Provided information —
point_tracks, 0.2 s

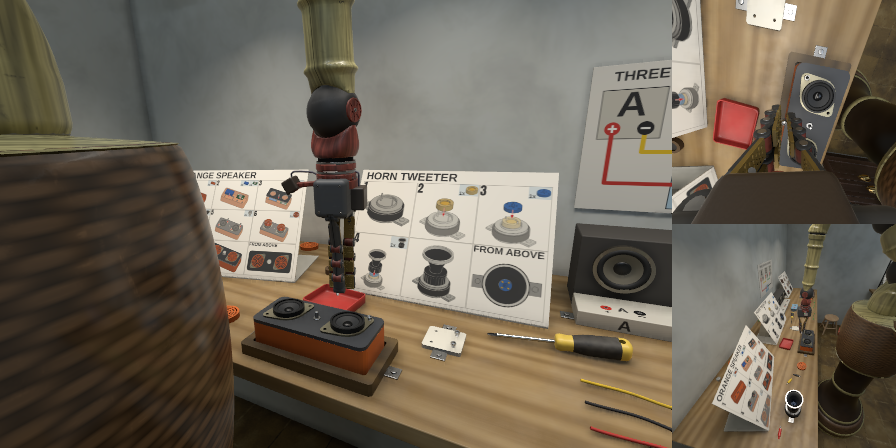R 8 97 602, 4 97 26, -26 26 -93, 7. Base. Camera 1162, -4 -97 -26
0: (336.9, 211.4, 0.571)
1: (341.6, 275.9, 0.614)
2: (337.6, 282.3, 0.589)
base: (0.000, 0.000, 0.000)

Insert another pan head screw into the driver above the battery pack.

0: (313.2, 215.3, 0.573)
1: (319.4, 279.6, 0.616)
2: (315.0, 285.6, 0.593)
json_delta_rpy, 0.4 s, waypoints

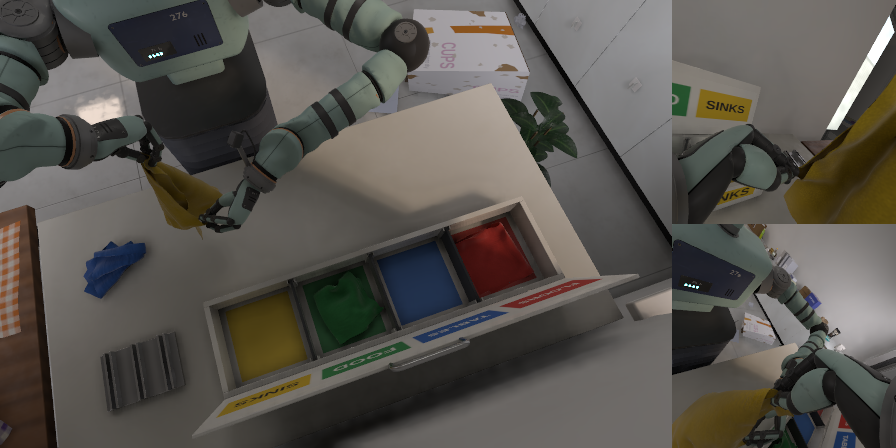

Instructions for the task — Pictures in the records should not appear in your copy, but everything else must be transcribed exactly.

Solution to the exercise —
point_tracks, 0.2 s

R 8 97 602, 4 97 26, -26 26 -93, 7. Base. Camera 1162, -4 -97 -26
0: (336.9, 211.4, 0.571)
1: (341.6, 275.9, 0.614)
2: (337.6, 282.3, 0.589)
base: (0.000, 0.000, 0.000)

Insert another pan head screw into the driver above the battery pack.

0: (313.2, 215.3, 0.573)
1: (319.4, 279.6, 0.616)
2: (315.0, 285.6, 0.593)
json_delta_rpy, 0.4 s, waypoints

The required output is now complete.